Testing Field Injection

  • We can’t directly replace the field injected dependency with a mocked version.
    • We can instantiate our class through reflection.
  • Mockito will try to inject mocks using the @InjectMocks annotation. However, if the field injection strategy fails, Mockito won’t report the failure.

@Component used as syncronized

  • Using @Component in combination with synchronized in Spring indicates a desire to make a bean thread-safe, ensuring that only one thread can execute specific methods or code blocks at a time.
  • By default, Spring beans are singletons, meaning the same instance is shared across threads, making manual synchronization necessary for thread safety.

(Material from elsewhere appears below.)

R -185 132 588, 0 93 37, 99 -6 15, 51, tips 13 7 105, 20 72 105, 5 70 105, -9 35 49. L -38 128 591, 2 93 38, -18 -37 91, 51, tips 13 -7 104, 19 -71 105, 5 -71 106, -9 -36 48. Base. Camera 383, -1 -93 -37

Key Approaches to Synchronization in Spring Components

  • Synchronized Methods : You can mark methods within your @Component class as synchronized. Since the bean is a singleton, this locks the entire object instance.
  • Synchronized Blocks (Fine-Grained) : Instead of locking the entire method, you can use synchronized(this) or a dedicated lock object for better performance, allowing other parts of the component to remain accessible.
java
@Component
public class MyComponent {
    private int count = 0;
    private final Object lock = new Object();

    // Only one thread can enter this method per instance
    public synchronized void increment() {
        count++;
    }

    public void doTask() {
        // Specific critical section
        synchronized(lock) {
            // ... thread-safe code ...
        }
    }
}

Considerations and Best Practices

  • Performance: Excessive use of synchronized can lead to bottlenecks, as other threads will be blocked until the lock is released.
  • Deadlocks: Avoid nesting synchronized blocks or locking multiple objects in different orders, as this can cause deadlocks.
  • Alternative (Concurrent Classes): For managing shared data, consider using java.util.concurrent classes (e.g., AtomicInteger, ConcurrentHashMap) instead of synchronized for better scalability.
  • Lock Scope: A synchronized method locks the specific Bean instance.
    • If you have multiple instances of the same @Component (e.g., using @Scope("prototype")), they will not block each other.
    • If you need to lock across multiple instances, consider static synchronization, which locks the class object.

Note: In many scenarios, if the component is stateless, no synchronization is required at all.

ReentrantLock instead of synchronized

java
import org.springframework.stereotype.Component;
import java.util.concurrent.TimeUnit;
import java.util.concurrent.locks.ReentrantLock;

@Component
public class SmartInventoryComponent {
    private final ReentrantLock lock = new ReentrantLock(); // Add 'true' for fairness
    private int stock = 100;

    public void updateStockWithTimeout() throws InterruptedException {
        // Try to get the lock within 2 seconds instead of waiting forever
        if (lock.tryLock(2, TimeUnit.SECONDS)) {
            try {
                stock--; 
            } finally {
                lock.unlock(); // Always unlock in finally
            }
        } else {
            // Handle failure to acquire lock (e.g., log a warning or return an error)
            System.out.println("Could not acquire lock, system busy");
        }
    }
}

While synchronized is simpler and often optimized by the JVM for low-contention scenarios, ReentrantLock offers specific advantages:

  • TryLock: Attempt to acquire the lock immediately or within a specific timeframe (tryLock()), allowing the thread to perform other tasks if the lock is held.
  • Fairness: You can initialize it with new ReentrantLock(true) to ensure the longest-waiting thread gets the lock next, preventing "starvation".
  • Interruption: Threads waiting for a lock via lockInterruptibly() can be interrupted, which is useful for clean shutdowns.
  • Advanced Conditions: You can create multiple Condition variables from a single lock, providing more flexibility than basic wait() and notify().